Upon the release of the album, "4th Dimension" reached number 42 on the US Billboard Hot 100. The debut marked the first song with Prima included to chart on the Hot 100 since his track "Wonderland by Night" appeared on the issue dated February 13, 1961. This set a record of 57 years, four months and two weeks for the longest break between Hot 100 appearances, surpassing the record previously held by Bobby Helms of 54 years, two months and three weeks as a result of his single "Jingle Bell Rock" (1957) re-charting. That same week, the song debuted at number 21 on the US Hot R&B/Hip-Hop Songs chart.

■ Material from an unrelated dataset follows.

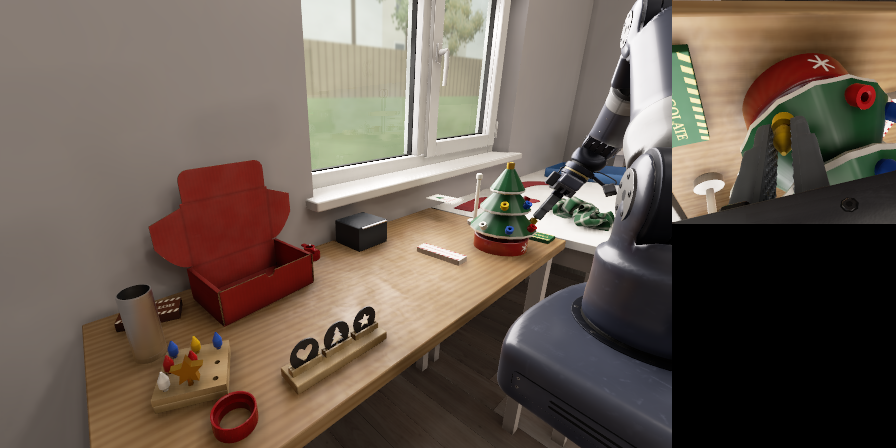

On February 25, 2020, "4th Dimension" was certified gold by the Recording Industry Association of America (RIAA) for pushing 500,000 certified units in the United States.

Elsewhere, the song reached number 27 on the Canadian Hot 100. In Australia, it entered the ARIA Singles Chart at number 46. The song charted identically in the United Kingdom on the UK Singles Chart. "4th Dimension" experienced similar performance in Ireland, peaking at number 49 on the Irish Singles Chart.

==Credits and personnel==
Recording
- Recorded at West Lake Ranch, Jackson Hole, Wyoming

Personnel

- Kanye West – songwriter, production
- Mike Dean – songwriter, additional production, mixer
- Louis Prima – songwriter, featured artist
- Kid Cudi – songwriter
- Noah Goldstein – additional production, engineer
- Plain Pat – additional programmer
- BoogzDaBeast – additional programmer
- Zack Djurich – engineer
- Mike Malchicoff – engineer
- William J. Sullivan – engineer
- Jenna Felsenthal – assistant engineer
- Jess Jackson – mixer
- Sean Solymar – assistant mixer

Information taken from the Kids See Ghosts liner notes and Tidal.

==Charts==

Chart performance for "4th Dimension"
| Chart (2018) | Peak position |
|---|---|
| Australia (ARIA) | 46 |
| Canada (Canadian Hot 100) | 27 |
| Ireland (IRMA) | 49 |
| New Zealand Heatseekers (RMNZ) | 1 |
| Portugal (AFP) | 100 |
| Slovakia Singles Digital (ČNS IFPI) | 67 |
| Swedish Heatseekers (Sverigetopplistan) | 20 |
| UK Singles (Official Charts) | 46 |
| UK Hip Hop/R&B (Official Charts) | 25 |
| US Billboard Hot 100 | 42 |
| US Hot R&B/Hip-Hop Songs (Billboard) | 32 |

==Certifications==

Certifications and sales for "4th Dimension"
| Region | Certification | Certified units/sales |
| United States (RIAA) | Gold | 500,000^{‡} |
^{‡} Sales+streaming figures based on certification alone.